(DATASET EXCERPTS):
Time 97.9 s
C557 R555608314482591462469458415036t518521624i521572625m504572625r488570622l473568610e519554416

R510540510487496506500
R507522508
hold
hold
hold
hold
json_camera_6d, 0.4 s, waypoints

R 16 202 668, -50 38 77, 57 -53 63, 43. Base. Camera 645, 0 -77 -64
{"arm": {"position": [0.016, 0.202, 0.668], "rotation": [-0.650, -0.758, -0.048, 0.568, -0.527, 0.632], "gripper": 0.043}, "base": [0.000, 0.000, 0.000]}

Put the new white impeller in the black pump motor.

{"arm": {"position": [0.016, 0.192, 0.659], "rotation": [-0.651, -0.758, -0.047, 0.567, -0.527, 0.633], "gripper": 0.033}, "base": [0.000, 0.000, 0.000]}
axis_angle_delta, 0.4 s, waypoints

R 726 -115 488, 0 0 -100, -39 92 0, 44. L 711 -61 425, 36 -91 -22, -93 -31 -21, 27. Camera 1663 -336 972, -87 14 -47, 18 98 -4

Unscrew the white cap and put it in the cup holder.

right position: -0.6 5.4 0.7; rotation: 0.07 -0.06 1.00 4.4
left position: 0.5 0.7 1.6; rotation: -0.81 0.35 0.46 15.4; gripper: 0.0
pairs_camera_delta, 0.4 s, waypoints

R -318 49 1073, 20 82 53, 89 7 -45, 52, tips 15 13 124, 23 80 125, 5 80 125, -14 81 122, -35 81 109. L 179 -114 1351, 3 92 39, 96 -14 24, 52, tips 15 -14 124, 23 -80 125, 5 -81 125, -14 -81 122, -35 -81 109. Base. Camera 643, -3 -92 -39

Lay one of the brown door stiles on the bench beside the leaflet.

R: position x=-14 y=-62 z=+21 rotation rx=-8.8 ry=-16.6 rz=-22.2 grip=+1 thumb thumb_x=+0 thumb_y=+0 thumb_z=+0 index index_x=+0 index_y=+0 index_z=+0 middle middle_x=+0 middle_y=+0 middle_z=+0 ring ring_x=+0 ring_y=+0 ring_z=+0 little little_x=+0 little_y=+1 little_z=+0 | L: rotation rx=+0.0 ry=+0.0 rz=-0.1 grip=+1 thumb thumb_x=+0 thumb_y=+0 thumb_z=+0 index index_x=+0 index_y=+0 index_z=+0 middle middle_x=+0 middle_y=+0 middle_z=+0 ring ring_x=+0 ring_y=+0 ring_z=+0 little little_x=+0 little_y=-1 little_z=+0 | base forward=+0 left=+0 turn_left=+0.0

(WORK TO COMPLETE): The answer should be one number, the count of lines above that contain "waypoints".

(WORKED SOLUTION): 3